The catalog created a scandal. Its principal essay, called past Mr. Schoener, was a term paper written by a 17-year-sometime Harlem high school student and was laced with anti-Semitic slurs in the guise of sociology. These passages would have offended under any circumstances, simply coming soon after the city'southward blackness and Jewish communities had battled over control of public schools, they were incendiary. The catalog was what prompted Mr. Hoving'south boggling mea culpa. He ordered all copies to be pulled from sale.
It was the response to the exhibition itself, withal, that put "Harlem on My Mind" in the history books as both a benchmark event and a cautionary tale. On the one mitt, the show was, with cause, reviled equally culturally patronizing, and as an example of a phenomenon mutual now: the art exhibition as amusement aimed at pulling traffic through the door. Attendance was indeed substantial, with record numbers of black viewers. And loftier-census events of its kind became a specialty of the Met's Hoving years.
What caught the Met past surprise was the speed with which black artists became activists on their ain behalf. Afterwards "Harlem on My Mind" opened, a grouping led by the young painter Benny Andrews, and including such august figures every bit Romare Bearden and Norman Lewis, banded together to form the Black Emergency Cultural Coalition and sentry the museum. "Harlem on Whose Mind?" asked the signs they held. They so went to telephone call out other institutions — the Whitney and the Museum of Modern Fine art — for racial exclusion. It was through protest, non cooperation, that African-American artists finally started getting in the door. "Harlem on My Mind" did what Mr. Hoving claimed he wanted it to do, but in an unexpected style.
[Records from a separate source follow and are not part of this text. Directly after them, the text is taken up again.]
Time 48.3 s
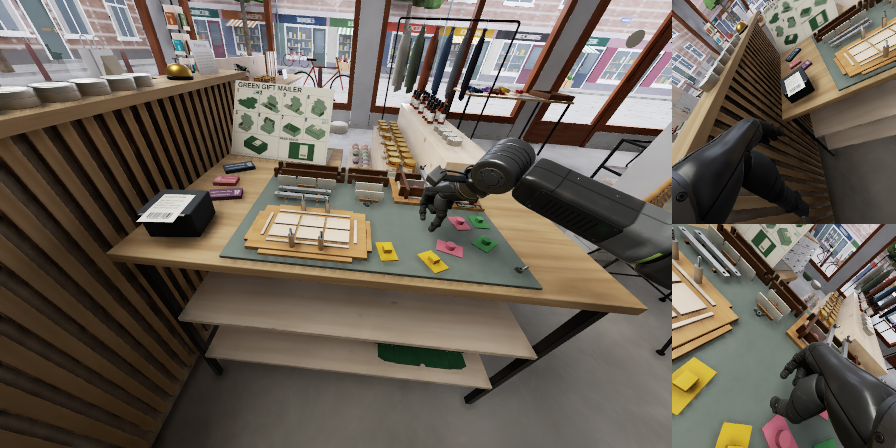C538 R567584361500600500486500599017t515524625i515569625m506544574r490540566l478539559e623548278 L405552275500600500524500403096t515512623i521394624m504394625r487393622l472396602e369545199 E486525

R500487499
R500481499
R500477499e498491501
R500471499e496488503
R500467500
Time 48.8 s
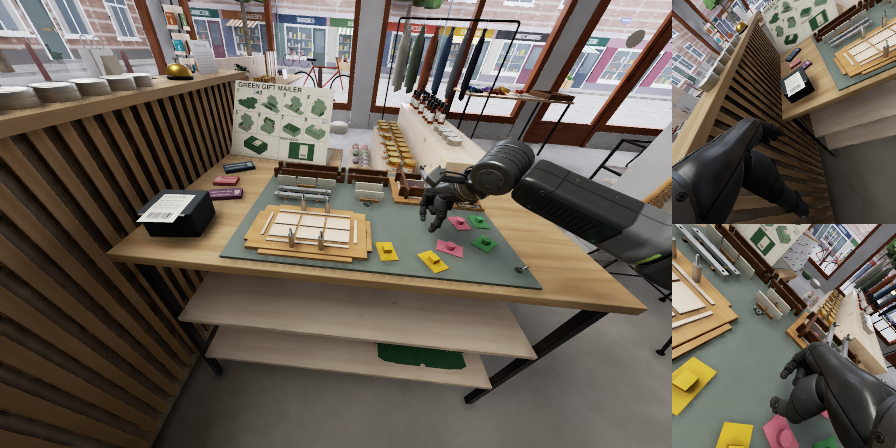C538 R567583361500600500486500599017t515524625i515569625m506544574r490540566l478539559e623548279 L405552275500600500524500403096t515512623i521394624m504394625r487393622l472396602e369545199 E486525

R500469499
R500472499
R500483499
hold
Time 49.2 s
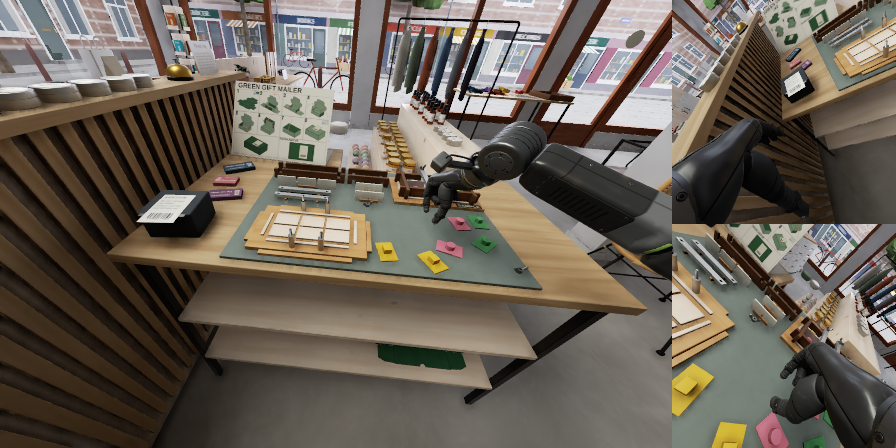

In 1969, I knew almost nada about any of this, though I was start to learn. In that location was so much happening, with the war, Black Ability, the draft lottery later that year. Through new relationships and travel, my interest in art, particularly new art, including photography, was growing. So was my thinking near what art could exist, and what could be art — questions that in the years since kept taking me back to that Met exhibition, now long gone. Or maybe not and then much to the show as to the passion around the idea of art that it generated.
I've tried to reconstruct the look of the exhibition in my head, simply with no luck. I take little to work with. I'd barely been there! I did take away a lesson, though, one that any art critic might heed: Pay close attention to what y'all're seeing, and even closer attention to what you lot may be missing.